Scenes from week one of Ghislaine Maxwell’s sexual abuse trial

NEW YORK – The first week of Ghislaine Maxwell’s sexual abuse trial saw the first of her four main accusers stand before a witness to give emotional testimony accusing the site British society lured her – aged 14 – into sex with financier Jeffrey Epstein.

The jury at the federal trial in Manhattan also heard former employees give insight into the lavish lifestyle Epstein shared with Maxwell, who was his girlfriend and later employee.

Her lawyers say she was a scapegoat for Epstein, who committed suicide in 2019 while awaiting trial behind bars.

Here are snapshots from an experiment that gained international attention:


The first story of Maxwell’s accuser began innocently: The 14-year-old was eating ice cream at a music camp in 1994 when Epstein and Maxwell took her for a walk in her Yorkie.

What happened a few years later, the accuser said, left her scarred for life.

The witness – a woman now in her 40s who was introduced to the jury as “Jane” to protect her privacy – testified that Maxwell and Epstein groomed her by giving her She went shopping and invited her and her mother to Epstein’s mansion in Palm Beach, Florida.

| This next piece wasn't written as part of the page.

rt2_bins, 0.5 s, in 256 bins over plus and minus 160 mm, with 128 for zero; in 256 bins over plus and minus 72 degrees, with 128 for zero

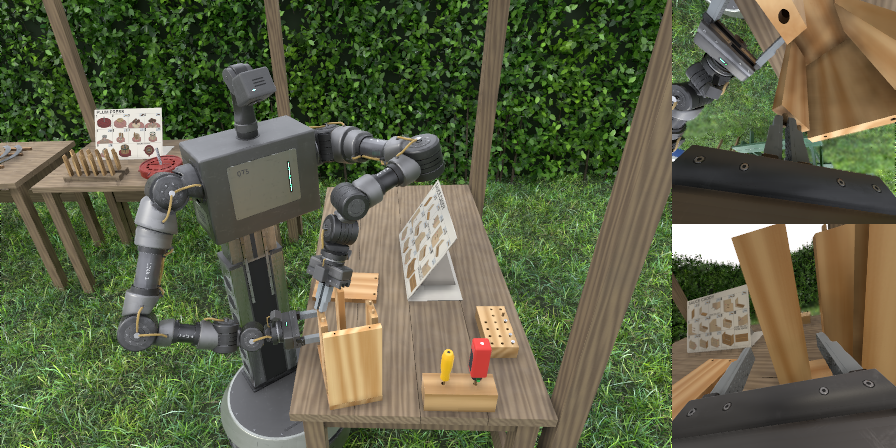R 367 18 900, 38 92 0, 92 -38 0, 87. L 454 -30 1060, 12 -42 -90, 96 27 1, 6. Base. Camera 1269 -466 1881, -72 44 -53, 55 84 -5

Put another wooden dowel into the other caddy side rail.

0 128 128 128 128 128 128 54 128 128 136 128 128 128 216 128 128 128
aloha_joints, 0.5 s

She said it wasn’t long after she got home to visit that Maxwell and Epstein lured her into unwanted sex, which Maxwell considered “no big deal.” It’s a pattern that prosecutors hope to demonstrate over and over again with other girls and young women.

The defense demanded to know why “Jane” took so long to move on.

“I was so scared,” she said, tears welling in her eyes. “I’m so embarrassed, ashamed. I don’t want anyone to know anything about me.”


Prosecutors say Maxwell created “a culture of silence” to cover up her and Epstein’s crimes. And one piece of evidence seems to have put that culture into the text.

Those instructions are part of a 58-page booklet of rules for staff working at the mansion.

Prosecutors said Epstein ordered the construction of an isolated staff quarter surrounded by a high wall that blocked all views of the main home.

Juan Alessi, a former real estate manager, testified that he saw the privacy measure as “a kind of warning that I was supposed to be blind, deaf and dumb, unable to say anything about their lives.”

Alessi recalled meeting “Jane” a few times at the mansion and noticing that she looked underage. But he also said he never saw her enter the master bedroom with Epstein – or noticed anything else suspicious about her and the young women’s revolving doors that could indicate a sex offender. happening at his workplace.

He claims no one warned him of any wrongdoing.

“I wish they would because I’ve done something,” he said.


The defense has shown a number of tactics it intends to use to discredit “Jane” and three other key accusers, who are expected to testify before the end of the month.

Maxwell’s attorneys are seeking to portray their abusive accounts as unreliable, show they have faulty memories and are being manipulated by attorneys encouraging them to play Maxwell’s role in the cases. civil action after Epstein’s death.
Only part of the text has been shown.